The Companies Act 1990, as amended by the Company Enforcement Act 2001, provides for circumstances where the High Court may disqualify people from acting as directors for such period as the court sees fit.

This can be because the person's conduct "makes him unfit to be concerned in the management of a company" (S. 160 (2) (d)) or "if a person has been persistently in default in relation to the relevant requirements" (S. 160 (2) (f)).

Subsection 3 (a) of the section specified that "persistently in default" is "conclusively proved by showing that in the five years ending with the date of the application he has been adjudged guilty . . . of three or more defaults in relation to those requirements".

The Act also gives the High Court discretion to make a disqualification order.

The facts, which were not disputed, were that Wood Products (Longford) Ltd, had failed for 13 consecutive years to make any annual returns to the Companies Registration Office, as prescribed by law. The respondents, Patrick McGowan and his wife Patricia McGowan, were company directors.

The company also failed to make tax returns for corporation tax, PAYE and PRSI. In May 2002 and June 2003, the collector-general secured a judgment totalling €279,813.04 plus costs against the company. Neither judgment had been satisfied at the time the director made his application to the High Court, although it appeared they were subsequently.

The respondents admitted all these facts and apologised to the court. Mrs McGowan resigned as director and her place was taken by an accountant. The company was, at the time of the trial, trading profitably.

The issue in the case was whether the behaviour of the respondents was such as to meet the requirements of the legislation to merit disqualification.

Referring to "persistent default", Ms Justice Laffoy said in the High Court judgment: "Persistent default is not merely default which has continued over a long period of time but is default which has continued in the teeth of intervention of the court more than once."

She said that while their conduct was to be deprecated, she was not satisfied that it met the criteria laid down in the legislation, that is, three court findings of default over a five-year period.

Therefore the director had not established the facts necessary for disqualification and she did not have jurisdiction to make such an order.

Ms Justice Laffoy then examined the authorities concerning the finding of unfitness necessary to justify an order based on paragraph (d) of the subsection.

Here, she said, the most reprehensible conduct was the failure to discharge their obligations to the Revenue Commissioners.

However, she concluded, "the question which arises is whether they have displayed a lack of commercial probity or, as it is sometimes put, whether they have fallen below the standards of commercial morality.

"In my view, the conduct of the respondents has come very close to that threshold, but has not quite reached it."

Therefore, on the two questions, of whether they had been in such "persistent default" as to merit disqualification and whether they were "unfit" to be directors, Ms Justice Laffoy found that they escaped such sanction, although only barely in relation to unfitness.

She then went on to consider whether she could exercise her discretion to make a disqualification order, which she declined to do.

Here she appeared to be influenced by the fact that the company was now trading profitably and that it was in the interests of its employees and of third parties that its premises not be subject of a forced sale.

The Director of Corporate Enforcement appealed against the High Court's decision, claiming that the court had misinterpreted paragraph (f) and that the respondents had been in "persistent default", also claiming that the judge should have exercised her discretion to make disqualification orders.

There was no appeal of her failure to make a finding of unfitness.

DECISION

The Supreme Court commended: "In the absence of a finding of unfitness, the learned judge had not established her jurisdiction to make a disqualification order.
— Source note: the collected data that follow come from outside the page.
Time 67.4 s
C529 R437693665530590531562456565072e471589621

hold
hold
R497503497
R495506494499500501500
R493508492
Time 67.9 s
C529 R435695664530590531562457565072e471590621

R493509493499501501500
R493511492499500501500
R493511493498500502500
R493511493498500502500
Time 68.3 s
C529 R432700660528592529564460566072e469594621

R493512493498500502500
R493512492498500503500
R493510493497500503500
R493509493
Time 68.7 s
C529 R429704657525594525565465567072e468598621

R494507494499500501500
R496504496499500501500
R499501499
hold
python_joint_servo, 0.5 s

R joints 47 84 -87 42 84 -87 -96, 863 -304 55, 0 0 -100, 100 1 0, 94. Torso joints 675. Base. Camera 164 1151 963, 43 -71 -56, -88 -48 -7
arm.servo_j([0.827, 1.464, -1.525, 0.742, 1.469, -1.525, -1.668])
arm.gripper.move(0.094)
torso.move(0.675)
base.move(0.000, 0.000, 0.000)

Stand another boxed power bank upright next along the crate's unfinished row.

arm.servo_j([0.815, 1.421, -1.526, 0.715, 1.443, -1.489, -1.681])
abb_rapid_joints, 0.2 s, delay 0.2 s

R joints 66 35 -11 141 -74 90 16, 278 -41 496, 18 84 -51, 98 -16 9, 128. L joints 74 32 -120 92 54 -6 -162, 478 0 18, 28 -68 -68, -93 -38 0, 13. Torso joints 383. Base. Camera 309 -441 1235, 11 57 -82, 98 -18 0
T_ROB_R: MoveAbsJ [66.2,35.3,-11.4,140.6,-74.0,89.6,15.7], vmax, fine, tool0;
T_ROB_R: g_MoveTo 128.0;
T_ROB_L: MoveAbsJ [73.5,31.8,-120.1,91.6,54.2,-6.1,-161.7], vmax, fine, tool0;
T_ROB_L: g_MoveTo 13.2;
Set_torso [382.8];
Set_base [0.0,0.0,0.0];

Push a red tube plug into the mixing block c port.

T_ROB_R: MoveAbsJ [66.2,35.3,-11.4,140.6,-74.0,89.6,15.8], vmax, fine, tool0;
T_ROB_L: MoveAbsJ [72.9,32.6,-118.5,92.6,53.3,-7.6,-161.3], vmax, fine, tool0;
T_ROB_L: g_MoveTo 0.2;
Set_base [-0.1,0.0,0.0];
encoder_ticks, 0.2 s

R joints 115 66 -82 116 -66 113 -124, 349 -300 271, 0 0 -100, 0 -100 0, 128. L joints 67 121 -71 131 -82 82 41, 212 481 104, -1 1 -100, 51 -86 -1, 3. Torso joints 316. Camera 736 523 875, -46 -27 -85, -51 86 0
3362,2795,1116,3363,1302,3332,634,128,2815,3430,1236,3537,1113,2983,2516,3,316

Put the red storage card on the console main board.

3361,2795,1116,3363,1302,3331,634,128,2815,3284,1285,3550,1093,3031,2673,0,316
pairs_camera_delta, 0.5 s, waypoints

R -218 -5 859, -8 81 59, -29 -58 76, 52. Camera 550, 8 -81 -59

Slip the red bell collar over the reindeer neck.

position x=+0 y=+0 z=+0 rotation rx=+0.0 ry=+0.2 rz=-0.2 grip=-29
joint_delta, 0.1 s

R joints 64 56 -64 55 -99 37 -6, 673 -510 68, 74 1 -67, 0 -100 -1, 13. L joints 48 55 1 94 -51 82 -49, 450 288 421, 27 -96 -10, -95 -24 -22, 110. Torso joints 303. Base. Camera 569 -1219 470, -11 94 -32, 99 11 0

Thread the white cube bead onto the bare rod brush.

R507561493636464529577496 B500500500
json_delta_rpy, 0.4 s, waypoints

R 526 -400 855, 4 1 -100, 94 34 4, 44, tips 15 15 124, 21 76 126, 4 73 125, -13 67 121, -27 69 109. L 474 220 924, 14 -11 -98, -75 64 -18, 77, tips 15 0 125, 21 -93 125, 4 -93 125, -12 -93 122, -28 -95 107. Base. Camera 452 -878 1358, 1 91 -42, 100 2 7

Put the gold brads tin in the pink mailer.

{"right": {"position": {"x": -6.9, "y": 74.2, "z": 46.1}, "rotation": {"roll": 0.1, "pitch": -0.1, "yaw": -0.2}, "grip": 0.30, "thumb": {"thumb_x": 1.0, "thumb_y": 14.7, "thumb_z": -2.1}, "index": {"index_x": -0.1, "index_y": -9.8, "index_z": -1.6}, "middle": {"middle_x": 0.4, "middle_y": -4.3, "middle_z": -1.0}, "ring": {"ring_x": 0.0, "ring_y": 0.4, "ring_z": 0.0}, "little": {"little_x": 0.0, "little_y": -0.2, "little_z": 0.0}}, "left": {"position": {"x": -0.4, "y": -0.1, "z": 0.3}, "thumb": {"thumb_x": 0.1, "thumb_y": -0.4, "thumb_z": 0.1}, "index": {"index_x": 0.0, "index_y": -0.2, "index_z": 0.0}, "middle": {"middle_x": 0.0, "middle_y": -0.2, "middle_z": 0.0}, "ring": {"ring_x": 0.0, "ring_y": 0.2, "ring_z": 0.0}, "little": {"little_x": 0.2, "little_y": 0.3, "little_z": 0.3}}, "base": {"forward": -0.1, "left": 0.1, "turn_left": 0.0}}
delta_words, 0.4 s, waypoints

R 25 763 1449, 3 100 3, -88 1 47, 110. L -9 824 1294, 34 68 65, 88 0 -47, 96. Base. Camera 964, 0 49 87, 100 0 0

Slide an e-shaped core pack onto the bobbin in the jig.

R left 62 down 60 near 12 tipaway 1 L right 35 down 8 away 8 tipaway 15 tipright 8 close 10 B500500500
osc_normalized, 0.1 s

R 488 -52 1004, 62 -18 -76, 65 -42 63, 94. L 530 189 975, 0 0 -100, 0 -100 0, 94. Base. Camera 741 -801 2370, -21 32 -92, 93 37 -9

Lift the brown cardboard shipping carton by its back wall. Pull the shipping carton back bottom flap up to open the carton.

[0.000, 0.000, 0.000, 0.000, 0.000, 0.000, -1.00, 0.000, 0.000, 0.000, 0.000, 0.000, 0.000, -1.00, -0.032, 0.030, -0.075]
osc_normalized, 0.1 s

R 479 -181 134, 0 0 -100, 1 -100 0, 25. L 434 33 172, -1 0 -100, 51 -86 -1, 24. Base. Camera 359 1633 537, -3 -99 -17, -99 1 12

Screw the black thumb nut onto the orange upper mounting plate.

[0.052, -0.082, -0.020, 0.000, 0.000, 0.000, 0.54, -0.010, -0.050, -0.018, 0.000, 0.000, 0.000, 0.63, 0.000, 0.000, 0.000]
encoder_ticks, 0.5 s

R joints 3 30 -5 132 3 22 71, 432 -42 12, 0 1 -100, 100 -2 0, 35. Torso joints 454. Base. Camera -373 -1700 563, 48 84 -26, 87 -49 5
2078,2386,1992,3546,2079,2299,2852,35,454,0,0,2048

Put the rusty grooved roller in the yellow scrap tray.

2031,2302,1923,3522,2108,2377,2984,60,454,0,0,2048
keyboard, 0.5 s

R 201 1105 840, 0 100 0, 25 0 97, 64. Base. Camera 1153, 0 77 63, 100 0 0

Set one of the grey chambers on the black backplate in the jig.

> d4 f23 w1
It was not logical for her to proceed to consider the exercise of her discretion" under this section.

It accepted that the issues raised were matters of great importance for the Director of Corporate Enforcement, relating as they did to the proper management of limited companies. It pointed out that the conduct of the respondents had been harshly criticised by the High Court judge.

"However," Mr Justice Fennelly said, "the High Court failed to make the essential finding of unfitness. Nonetheless, I do not think it would be fair or just to embark on a review of the exercise of the judge's discretion, where the director has not appealed against the failure of the High Court to make an essential finding of fact."

He continued, however, to find that the High Court had erred in the interpretation of paragraph (f). "She imported into paragraph (f) what she described as the 'three strikes' philosophy which underlies sub-section (3) . . . There is no warrant for this approach . . . What the learned judge has done is effectively to transform a faculty to rely on a deeming provision into a requirement."

Mr Justice Fennelly found that there had been "persistent default" on the part of the respondents.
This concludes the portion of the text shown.